Глава 32. Снежный лес

Избушка бежит вдоль горного хребта, над которым высится Огнепылкий вулкан. Теперь он уже не такой огромный и грозный, как раньше. Мягко отсвечивающие на его склонах потоки лавы и клубы дыма над бурлящими расщелинами с высоты кажутся даже красивыми, благо больше не угрожают подпалить мне лапы и морду.
Я рассматриваю свою шкуру. Она вся в проплешинах и напоминает лесные гари на подходах к вулкану. Мало того, там и сям где обожжена, а где разодрана кожа, и в этих местах сильно жжёт и болит. Вот бы сюда Мамочку с её целебными бальзамами от ожогов из гусиного жира и огуречной кашицы. Я ещё шире улыбаюсь, представляя, как Мамочка едет в избушке на курьих ножках, не переставая уверять меня, какие это всё небылицы.
Восторг и волнение охватывают меня. Столько удивительных чудес я повидала за своё странствие, стольких друзей приобрела, нашла бабушку и родного отца. Но самое главное, я поняла, что важнее всего на свете возвращаться домой, к тем, кого любишь.

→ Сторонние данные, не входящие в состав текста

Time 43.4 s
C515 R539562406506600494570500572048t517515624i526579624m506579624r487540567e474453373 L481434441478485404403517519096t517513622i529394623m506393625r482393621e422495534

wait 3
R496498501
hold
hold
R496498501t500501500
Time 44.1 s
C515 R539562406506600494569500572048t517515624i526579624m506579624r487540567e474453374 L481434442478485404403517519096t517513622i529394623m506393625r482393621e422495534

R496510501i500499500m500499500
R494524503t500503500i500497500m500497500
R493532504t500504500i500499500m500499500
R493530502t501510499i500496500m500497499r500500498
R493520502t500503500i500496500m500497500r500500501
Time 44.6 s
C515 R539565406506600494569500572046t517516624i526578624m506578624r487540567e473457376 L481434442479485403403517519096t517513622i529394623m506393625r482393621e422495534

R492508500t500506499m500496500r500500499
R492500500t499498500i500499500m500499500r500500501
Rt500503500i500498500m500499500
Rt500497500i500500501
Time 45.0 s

— А где Блакистон? — вдруг спохватываюсь я, сообразив, что филина давно не видно.
— Вперёд полетел, крылышки свои от вони горелых перьев проветрить, — тараторит мне на ухо Мышеловчик.

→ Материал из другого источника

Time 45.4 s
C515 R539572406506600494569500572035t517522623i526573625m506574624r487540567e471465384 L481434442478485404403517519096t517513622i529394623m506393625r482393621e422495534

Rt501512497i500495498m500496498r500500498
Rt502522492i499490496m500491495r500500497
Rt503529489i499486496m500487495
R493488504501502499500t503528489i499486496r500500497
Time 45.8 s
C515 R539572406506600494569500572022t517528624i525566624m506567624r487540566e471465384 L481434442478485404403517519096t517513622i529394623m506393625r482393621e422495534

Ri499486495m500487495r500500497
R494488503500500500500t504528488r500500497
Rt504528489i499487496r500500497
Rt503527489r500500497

— Ох, нет! — вдруг испуганно вскрикивает Елена и зажимает руками рот. Иван кидается к ней, поставив торчком уши, а Мышеловчик, царапаясь, торопливо взбирается мне на морду. Я прослеживаю взгляд Елены, и у меня останавливается сердце. Избушка уже перевалила через гребень вулкана, и перед нами расстилается вид на южный склон.
Весь южный склон — дымящее чёрное пожарище. Должно быть, деревья загорелись, когда мы сражались со Змеем, и с тех пор пожар распространился в лесу на целые вёрсты.
Я в ужасе прослеживаю путь огня. Он широченной полосой змеится через лес, оставляя за собой гибель и разрушение, и тянется до Серебрянки. Пламя на её берегу поднимается до самого неба.
— Что делать? — Елена вцепляется в перила, избушка кренится, закладывая вираж вокруг полыхающего пламени, рывком выравнивается и снова набирает скорость. Она несётся галопом по тем участкам леса, которые пока щадит огонь, подпрыгивая и раскачиваясь, держа курс на Серебрянку.
Я перевожу взгляд с Елены на Анатолия, потом на Ивана с Юрием в тщетных попытках придумать, как остановить пожар. Они все приникли к перилам, неподвижные, точно деревянные фигуры на носу корабля, в их глазах отражаются лишь тьма и зарево пожара.
— Такой пожар никому не остановить, — сердито хмурится Иван. — Надо предупредить стаю, пока огонь не перекинулся на тот берег Серебрянки. — Задрав морду, Иван издаёт надрывный, леденящий душу вой, перекрывающий шум ветра. Прежде чем он обрывает вой, раздаются ответные разрозненные завывания волков. Дрожащие от суеверного страха, они идут со стороны Синь-горы.
— Спусти меня на землю, избушка, — рявкает Иван, — я должен найти мою стаю.
На подступах к Серебрянке избушка замедляет ход и отклоняется к северу, чтобы не подпалиться огнём, которым охвачен берег. Прыгает в речку и удовлетворённо вздыхает, когда её лапы погружаются в холодную воду. Потом опускается вниз до тех пор, пока ступеньки крыльца не оказываются чуть выше уровня воды и в нескольких шагах от противоположного берега.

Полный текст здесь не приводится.